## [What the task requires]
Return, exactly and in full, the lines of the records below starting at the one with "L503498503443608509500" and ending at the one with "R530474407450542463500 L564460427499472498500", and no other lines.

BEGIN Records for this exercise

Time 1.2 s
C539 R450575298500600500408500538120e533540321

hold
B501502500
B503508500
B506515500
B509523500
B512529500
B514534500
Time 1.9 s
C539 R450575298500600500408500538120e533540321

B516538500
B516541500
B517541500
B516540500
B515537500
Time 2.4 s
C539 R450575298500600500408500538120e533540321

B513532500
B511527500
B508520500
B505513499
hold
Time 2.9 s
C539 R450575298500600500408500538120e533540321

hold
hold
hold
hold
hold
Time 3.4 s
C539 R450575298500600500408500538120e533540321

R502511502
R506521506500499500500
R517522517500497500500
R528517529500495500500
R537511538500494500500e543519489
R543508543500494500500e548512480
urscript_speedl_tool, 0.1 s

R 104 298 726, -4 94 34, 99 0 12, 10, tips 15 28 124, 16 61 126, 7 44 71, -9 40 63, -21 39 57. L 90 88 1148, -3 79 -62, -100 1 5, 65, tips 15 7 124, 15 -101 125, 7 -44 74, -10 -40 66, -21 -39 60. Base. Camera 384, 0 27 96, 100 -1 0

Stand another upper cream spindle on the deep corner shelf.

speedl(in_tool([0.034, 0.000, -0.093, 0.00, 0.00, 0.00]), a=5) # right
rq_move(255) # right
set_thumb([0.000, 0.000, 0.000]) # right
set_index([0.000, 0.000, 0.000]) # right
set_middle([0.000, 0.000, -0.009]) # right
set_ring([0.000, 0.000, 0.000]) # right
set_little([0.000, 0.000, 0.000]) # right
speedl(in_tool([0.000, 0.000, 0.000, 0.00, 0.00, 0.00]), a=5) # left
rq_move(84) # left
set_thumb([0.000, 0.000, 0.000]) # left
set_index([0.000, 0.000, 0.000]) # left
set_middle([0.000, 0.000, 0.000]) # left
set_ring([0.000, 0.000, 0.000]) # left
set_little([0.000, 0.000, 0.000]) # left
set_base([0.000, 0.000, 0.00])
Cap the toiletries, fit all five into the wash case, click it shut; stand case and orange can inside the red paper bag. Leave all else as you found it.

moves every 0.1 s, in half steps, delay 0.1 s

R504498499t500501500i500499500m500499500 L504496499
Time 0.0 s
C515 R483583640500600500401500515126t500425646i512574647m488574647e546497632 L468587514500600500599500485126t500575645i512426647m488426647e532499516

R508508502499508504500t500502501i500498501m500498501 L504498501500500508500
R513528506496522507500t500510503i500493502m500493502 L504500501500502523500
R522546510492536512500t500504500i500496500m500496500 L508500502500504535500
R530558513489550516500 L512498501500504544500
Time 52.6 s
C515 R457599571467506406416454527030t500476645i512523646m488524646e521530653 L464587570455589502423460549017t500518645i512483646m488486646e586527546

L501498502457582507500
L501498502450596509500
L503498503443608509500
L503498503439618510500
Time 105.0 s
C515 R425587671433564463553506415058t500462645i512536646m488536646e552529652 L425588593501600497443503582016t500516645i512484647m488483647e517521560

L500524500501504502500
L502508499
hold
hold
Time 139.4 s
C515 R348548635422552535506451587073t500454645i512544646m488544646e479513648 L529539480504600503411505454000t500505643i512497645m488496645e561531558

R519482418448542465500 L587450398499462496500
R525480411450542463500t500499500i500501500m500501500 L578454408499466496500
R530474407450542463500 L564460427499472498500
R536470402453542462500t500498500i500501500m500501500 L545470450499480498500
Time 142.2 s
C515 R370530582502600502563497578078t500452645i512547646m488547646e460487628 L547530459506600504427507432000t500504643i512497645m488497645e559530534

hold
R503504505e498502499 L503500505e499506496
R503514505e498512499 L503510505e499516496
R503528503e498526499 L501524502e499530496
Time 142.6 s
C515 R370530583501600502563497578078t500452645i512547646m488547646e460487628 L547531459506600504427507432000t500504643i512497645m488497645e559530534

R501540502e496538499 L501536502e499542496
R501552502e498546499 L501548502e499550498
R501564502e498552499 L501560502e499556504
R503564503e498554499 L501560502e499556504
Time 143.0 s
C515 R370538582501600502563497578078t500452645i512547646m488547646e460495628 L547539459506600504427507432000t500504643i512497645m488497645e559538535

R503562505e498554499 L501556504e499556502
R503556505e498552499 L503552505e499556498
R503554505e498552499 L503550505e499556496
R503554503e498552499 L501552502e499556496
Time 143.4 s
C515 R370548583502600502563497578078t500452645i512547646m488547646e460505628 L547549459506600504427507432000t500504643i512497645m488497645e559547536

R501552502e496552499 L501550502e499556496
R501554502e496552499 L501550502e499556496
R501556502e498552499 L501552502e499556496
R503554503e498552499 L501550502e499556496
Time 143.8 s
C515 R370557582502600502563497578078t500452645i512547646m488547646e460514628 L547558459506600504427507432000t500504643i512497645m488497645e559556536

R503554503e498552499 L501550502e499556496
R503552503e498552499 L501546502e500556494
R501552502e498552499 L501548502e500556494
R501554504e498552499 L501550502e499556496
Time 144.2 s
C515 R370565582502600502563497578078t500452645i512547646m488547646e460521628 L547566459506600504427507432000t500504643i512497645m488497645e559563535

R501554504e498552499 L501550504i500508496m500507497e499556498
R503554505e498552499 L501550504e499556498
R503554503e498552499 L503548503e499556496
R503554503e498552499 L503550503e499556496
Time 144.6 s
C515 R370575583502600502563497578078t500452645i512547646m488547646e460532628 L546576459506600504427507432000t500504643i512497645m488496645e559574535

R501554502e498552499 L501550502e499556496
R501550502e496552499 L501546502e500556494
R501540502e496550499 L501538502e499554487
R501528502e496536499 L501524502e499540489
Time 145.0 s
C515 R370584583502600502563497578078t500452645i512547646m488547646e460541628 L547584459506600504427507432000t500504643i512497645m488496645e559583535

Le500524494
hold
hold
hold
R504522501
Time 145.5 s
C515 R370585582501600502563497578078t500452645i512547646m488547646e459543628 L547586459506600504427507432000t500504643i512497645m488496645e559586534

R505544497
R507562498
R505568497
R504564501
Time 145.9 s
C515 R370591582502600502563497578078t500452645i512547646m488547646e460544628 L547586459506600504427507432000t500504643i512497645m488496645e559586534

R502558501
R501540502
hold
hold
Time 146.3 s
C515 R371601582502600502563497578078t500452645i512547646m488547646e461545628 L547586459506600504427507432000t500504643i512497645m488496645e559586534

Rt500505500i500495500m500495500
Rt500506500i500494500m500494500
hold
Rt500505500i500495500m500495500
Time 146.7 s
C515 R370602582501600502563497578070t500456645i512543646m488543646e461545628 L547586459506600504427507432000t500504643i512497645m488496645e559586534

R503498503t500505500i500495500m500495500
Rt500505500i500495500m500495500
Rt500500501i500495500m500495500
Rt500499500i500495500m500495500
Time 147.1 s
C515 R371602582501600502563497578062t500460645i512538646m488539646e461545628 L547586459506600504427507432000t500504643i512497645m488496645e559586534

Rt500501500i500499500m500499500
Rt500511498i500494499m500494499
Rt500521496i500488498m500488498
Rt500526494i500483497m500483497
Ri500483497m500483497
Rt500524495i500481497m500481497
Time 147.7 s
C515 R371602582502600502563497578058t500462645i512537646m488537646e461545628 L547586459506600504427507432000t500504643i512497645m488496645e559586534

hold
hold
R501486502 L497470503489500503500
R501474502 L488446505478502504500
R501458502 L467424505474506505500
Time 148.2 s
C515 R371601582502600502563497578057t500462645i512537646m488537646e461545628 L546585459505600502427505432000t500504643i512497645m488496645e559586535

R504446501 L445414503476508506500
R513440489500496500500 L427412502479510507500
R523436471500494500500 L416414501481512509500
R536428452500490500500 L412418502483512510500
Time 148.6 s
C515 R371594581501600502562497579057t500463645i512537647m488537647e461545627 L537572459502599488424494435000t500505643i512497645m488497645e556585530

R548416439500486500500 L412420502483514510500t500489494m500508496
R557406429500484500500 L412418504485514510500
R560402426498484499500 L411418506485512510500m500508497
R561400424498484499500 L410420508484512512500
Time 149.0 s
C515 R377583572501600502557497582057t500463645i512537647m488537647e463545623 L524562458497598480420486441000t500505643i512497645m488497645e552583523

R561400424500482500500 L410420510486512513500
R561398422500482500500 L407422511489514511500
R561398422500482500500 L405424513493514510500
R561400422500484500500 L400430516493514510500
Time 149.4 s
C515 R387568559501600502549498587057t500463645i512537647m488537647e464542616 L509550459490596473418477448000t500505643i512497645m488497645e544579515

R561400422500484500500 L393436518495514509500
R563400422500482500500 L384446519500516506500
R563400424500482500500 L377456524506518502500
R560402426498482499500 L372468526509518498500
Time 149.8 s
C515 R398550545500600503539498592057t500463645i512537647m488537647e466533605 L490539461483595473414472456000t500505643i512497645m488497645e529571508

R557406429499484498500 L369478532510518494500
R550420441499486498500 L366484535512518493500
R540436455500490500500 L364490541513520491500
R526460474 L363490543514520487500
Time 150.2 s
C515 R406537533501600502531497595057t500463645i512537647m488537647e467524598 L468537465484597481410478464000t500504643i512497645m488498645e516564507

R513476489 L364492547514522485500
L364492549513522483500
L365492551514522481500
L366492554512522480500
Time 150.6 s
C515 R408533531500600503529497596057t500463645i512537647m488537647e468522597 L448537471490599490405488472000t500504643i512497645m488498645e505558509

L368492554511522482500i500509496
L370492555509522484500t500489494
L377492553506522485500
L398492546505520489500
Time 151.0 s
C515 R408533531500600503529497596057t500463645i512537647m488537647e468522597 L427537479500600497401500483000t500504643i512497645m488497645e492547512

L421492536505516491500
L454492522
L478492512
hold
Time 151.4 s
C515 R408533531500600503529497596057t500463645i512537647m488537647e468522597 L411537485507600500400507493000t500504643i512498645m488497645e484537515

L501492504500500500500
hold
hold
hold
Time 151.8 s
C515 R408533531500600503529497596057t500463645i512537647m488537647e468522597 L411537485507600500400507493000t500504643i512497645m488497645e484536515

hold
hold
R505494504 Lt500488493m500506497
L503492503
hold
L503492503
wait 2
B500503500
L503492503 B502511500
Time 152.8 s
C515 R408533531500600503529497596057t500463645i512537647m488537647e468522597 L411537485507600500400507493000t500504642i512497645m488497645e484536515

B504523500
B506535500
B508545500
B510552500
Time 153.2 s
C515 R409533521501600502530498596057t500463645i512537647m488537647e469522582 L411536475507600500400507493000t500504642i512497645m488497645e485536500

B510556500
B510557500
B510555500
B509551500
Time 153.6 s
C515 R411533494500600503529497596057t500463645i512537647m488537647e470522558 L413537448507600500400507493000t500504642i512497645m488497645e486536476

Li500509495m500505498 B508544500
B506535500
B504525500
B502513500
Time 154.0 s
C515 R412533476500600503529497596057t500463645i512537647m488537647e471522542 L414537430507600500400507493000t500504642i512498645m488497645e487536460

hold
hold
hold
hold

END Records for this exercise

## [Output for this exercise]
L503498503443608509500
L503498503439618510500
Time 105.0 s
C515 R425587671433564463553506415058t500462645i512536646m488536646e552529652 L425588593501600497443503582016t500516645i512484647m488483647e517521560

L500524500501504502500
L502508499
hold
hold
Time 139.4 s
C515 R348548635422552535506451587073t500454645i512544646m488544646e479513648 L529539480504600503411505454000t500505643i512497645m488496645e561531558

R519482418448542465500 L587450398499462496500
R525480411450542463500t500499500i500501500m500501500 L578454408499466496500
R530474407450542463500 L564460427499472498500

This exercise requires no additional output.